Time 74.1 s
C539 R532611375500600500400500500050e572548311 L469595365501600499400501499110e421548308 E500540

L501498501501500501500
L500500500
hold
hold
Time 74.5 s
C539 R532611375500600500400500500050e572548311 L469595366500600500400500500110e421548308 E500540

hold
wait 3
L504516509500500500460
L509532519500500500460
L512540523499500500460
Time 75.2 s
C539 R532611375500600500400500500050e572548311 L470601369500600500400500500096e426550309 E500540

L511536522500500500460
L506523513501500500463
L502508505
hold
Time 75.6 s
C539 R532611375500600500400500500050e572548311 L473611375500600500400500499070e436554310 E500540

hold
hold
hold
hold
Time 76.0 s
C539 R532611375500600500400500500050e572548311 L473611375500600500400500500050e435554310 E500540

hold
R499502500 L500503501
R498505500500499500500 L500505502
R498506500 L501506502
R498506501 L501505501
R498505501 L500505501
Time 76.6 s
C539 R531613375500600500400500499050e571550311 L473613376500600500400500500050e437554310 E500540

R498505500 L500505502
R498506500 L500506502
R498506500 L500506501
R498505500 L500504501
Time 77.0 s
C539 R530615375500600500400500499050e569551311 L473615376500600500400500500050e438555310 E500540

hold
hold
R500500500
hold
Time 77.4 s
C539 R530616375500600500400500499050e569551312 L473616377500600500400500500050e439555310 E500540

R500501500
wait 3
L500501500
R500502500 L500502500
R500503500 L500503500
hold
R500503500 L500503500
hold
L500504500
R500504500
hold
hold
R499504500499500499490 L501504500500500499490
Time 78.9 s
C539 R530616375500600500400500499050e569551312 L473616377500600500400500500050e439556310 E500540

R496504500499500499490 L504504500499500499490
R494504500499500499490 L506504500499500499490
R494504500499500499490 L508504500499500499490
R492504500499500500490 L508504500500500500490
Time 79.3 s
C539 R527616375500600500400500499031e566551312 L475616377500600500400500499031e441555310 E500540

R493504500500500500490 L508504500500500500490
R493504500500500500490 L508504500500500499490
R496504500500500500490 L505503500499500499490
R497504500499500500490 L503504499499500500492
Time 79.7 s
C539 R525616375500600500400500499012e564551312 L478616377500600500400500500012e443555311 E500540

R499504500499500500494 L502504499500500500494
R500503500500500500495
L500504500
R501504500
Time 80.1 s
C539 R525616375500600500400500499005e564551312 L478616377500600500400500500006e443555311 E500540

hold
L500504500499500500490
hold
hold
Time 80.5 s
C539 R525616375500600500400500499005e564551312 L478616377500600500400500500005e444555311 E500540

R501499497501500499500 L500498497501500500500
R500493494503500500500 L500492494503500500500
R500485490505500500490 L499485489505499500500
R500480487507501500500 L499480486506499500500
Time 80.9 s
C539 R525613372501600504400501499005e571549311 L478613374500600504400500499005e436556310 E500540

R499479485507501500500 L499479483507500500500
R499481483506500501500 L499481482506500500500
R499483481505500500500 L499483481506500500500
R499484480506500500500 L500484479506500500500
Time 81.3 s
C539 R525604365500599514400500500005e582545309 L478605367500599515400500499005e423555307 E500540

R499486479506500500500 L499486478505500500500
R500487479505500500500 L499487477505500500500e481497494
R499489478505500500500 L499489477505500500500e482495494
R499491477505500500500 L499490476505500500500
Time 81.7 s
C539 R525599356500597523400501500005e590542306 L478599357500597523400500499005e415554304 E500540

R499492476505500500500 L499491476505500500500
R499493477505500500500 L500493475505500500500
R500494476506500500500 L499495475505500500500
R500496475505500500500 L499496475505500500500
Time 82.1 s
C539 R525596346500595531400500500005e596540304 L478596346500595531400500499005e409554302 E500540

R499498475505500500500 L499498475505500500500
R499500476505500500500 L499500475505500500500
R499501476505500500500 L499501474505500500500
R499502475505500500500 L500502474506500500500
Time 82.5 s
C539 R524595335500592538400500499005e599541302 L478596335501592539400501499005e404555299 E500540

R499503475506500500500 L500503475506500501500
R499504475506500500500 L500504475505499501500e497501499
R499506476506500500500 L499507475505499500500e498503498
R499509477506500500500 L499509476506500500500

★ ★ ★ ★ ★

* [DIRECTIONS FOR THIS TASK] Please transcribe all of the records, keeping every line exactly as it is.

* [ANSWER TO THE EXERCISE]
Time 74.1 s
C539 R532611375500600500400500500050e572548311 L469595365501600499400501499110e421548308 E500540

L501498501501500501500
L500500500
hold
hold
Time 74.5 s
C539 R532611375500600500400500500050e572548311 L469595366500600500400500500110e421548308 E500540

hold
wait 3
L504516509500500500460
L509532519500500500460
L512540523499500500460
Time 75.2 s
C539 R532611375500600500400500500050e572548311 L470601369500600500400500500096e426550309 E500540

L511536522500500500460
L506523513501500500463
L502508505
hold
Time 75.6 s
C539 R532611375500600500400500500050e572548311 L473611375500600500400500499070e436554310 E500540

hold
hold
hold
hold
Time 76.0 s
C539 R532611375500600500400500500050e572548311 L473611375500600500400500500050e435554310 E500540

hold
R499502500 L500503501
R498505500500499500500 L500505502
R498506500 L501506502
R498506501 L501505501
R498505501 L500505501
Time 76.6 s
C539 R531613375500600500400500499050e571550311 L473613376500600500400500500050e437554310 E500540

R498505500 L500505502
R498506500 L500506502
R498506500 L500506501
R498505500 L500504501
Time 77.0 s
C539 R530615375500600500400500499050e569551311 L473615376500600500400500500050e438555310 E500540

hold
hold
R500500500
hold
Time 77.4 s
C539 R530616375500600500400500499050e569551312 L473616377500600500400500500050e439555310 E500540

R500501500
wait 3
L500501500
R500502500 L500502500
R500503500 L500503500
hold
R500503500 L500503500
hold
L500504500
R500504500
hold
hold
R499504500499500499490 L501504500500500499490
Time 78.9 s
C539 R530616375500600500400500499050e569551312 L473616377500600500400500500050e439556310 E500540

R496504500499500499490 L504504500499500499490
R494504500499500499490 L506504500499500499490
R494504500499500499490 L508504500499500499490
R492504500499500500490 L508504500500500500490
Time 79.3 s
C539 R527616375500600500400500499031e566551312 L475616377500600500400500499031e441555310 E500540

R493504500500500500490 L508504500500500500490
R493504500500500500490 L508504500500500499490
R496504500500500500490 L505503500499500499490
R497504500499500500490 L503504499499500500492
Time 79.7 s
C539 R525616375500600500400500499012e564551312 L478616377500600500400500500012e443555311 E500540

R499504500499500500494 L502504499500500500494
R500503500500500500495
L500504500
R501504500
Time 80.1 s
C539 R525616375500600500400500499005e564551312 L478616377500600500400500500006e443555311 E500540

hold
L500504500499500500490
hold
hold
Time 80.5 s
C539 R525616375500600500400500499005e564551312 L478616377500600500400500500005e444555311 E500540

R501499497501500499500 L500498497501500500500
R500493494503500500500 L500492494503500500500
R500485490505500500490 L499485489505499500500
R500480487507501500500 L499480486506499500500
Time 80.9 s
C539 R525613372501600504400501499005e571549311 L478613374500600504400500499005e436556310 E500540

R499479485507501500500 L499479483507500500500
R499481483506500501500 L499481482506500500500
R499483481505500500500 L499483481506500500500
R499484480506500500500 L500484479506500500500
Time 81.3 s
C539 R525604365500599514400500500005e582545309 L478605367500599515400500499005e423555307 E500540

R499486479506500500500 L499486478505500500500
R500487479505500500500 L499487477505500500500e481497494
R499489478505500500500 L499489477505500500500e482495494
R499491477505500500500 L499490476505500500500
Time 81.7 s
C539 R525599356500597523400501500005e590542306 L478599357500597523400500499005e415554304 E500540

R499492476505500500500 L499491476505500500500
R499493477505500500500 L500493475505500500500
R500494476506500500500 L499495475505500500500
R500496475505500500500 L499496475505500500500
Time 82.1 s
C539 R525596346500595531400500500005e596540304 L478596346500595531400500499005e409554302 E500540

R499498475505500500500 L499498475505500500500
R499500476505500500500 L499500475505500500500
R499501476505500500500 L499501474505500500500
R499502475505500500500 L500502474506500500500
Time 82.5 s
C539 R524595335500592538400500499005e599541302 L478596335501592539400501499005e404555299 E500540

R499503475506500500500 L500503475506500501500
R499504475506500500500 L500504475505499501500e497501499
R499506476506500500500 L499507475505499500500e498503498
R499509477506500500500 L499509476506500500500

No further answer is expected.